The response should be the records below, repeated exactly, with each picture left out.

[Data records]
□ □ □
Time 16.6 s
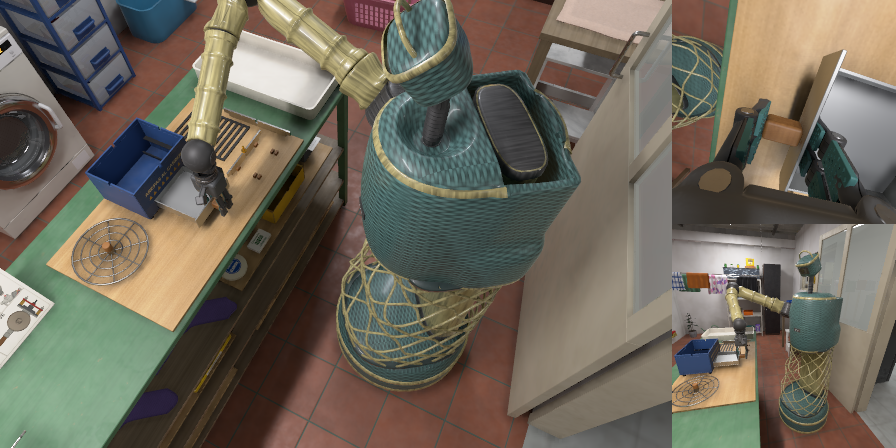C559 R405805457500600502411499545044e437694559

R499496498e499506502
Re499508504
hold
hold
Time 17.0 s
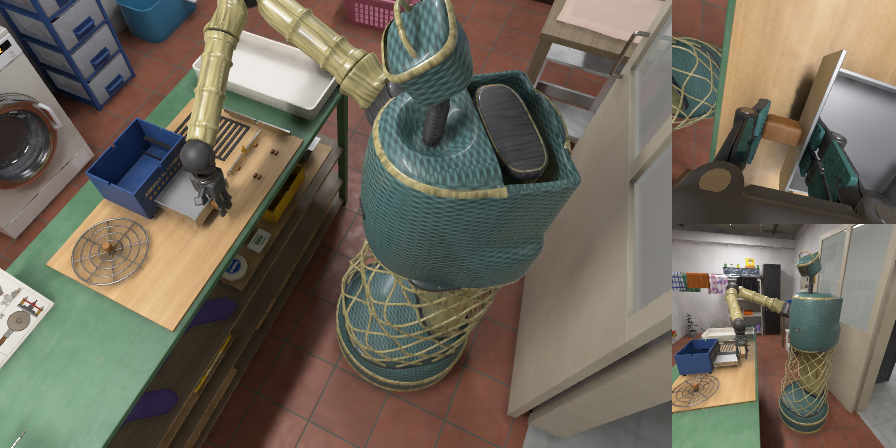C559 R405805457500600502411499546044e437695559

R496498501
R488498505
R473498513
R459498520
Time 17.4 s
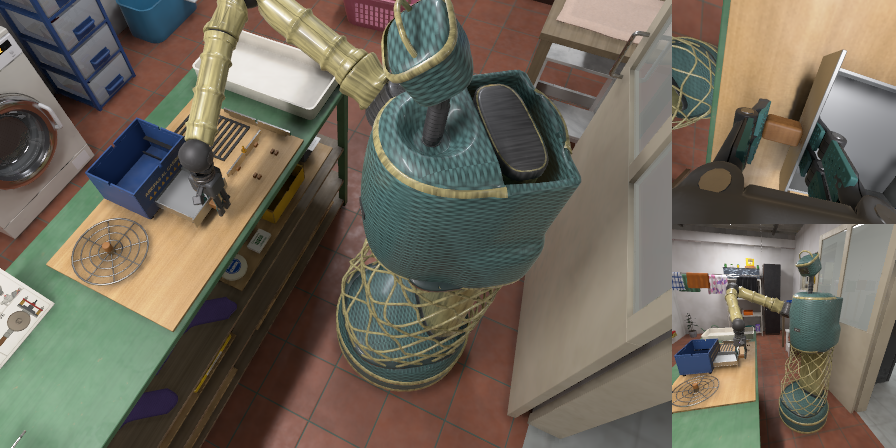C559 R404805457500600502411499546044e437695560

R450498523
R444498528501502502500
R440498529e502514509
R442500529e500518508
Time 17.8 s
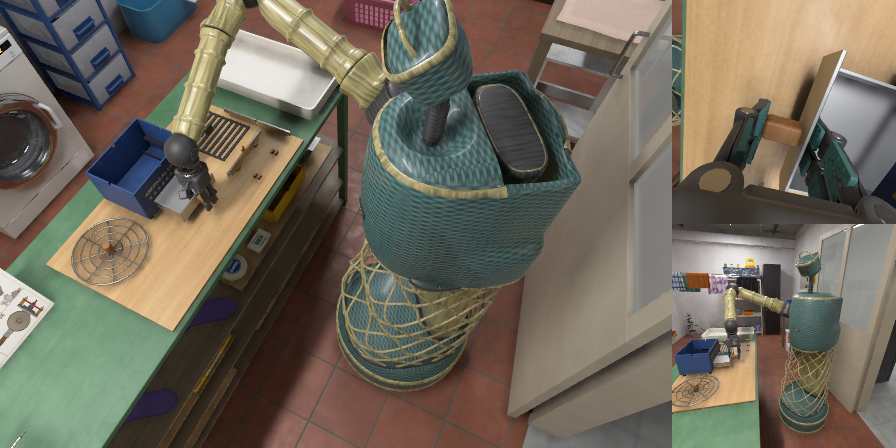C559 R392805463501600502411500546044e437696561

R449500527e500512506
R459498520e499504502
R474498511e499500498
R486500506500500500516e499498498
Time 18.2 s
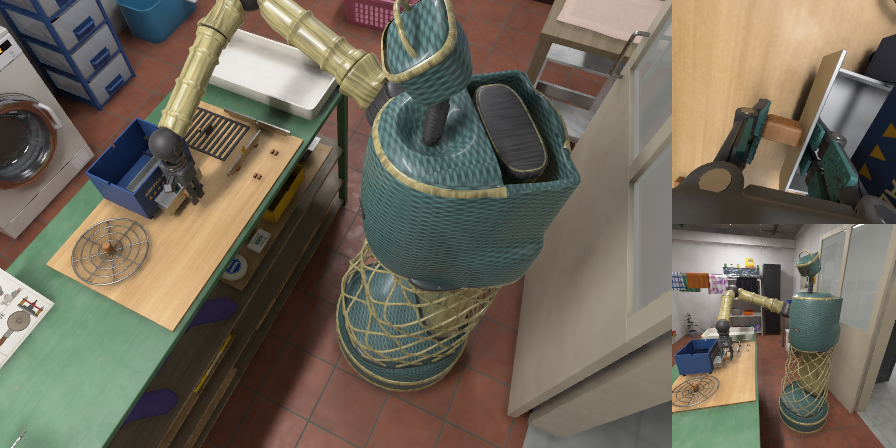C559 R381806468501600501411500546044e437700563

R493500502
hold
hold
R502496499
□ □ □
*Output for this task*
Time 16.6 s
C559 R405805457500600502411499545044e437694559

R499496498e499506502
Re499508504
hold
hold
Time 17.0 s
C559 R405805457500600502411499546044e437695559

R496498501
R488498505
R473498513
R459498520
Time 17.4 s
C559 R404805457500600502411499546044e437695560

R450498523
R444498528501502502500
R440498529e502514509
R442500529e500518508
Time 17.8 s
C559 R392805463501600502411500546044e437696561

R449500527e500512506
R459498520e499504502
R474498511e499500498
R486500506500500500516e499498498
Time 18.2 s
C559 R381806468501600501411500546044e437700563

R493500502
hold
hold
R502496499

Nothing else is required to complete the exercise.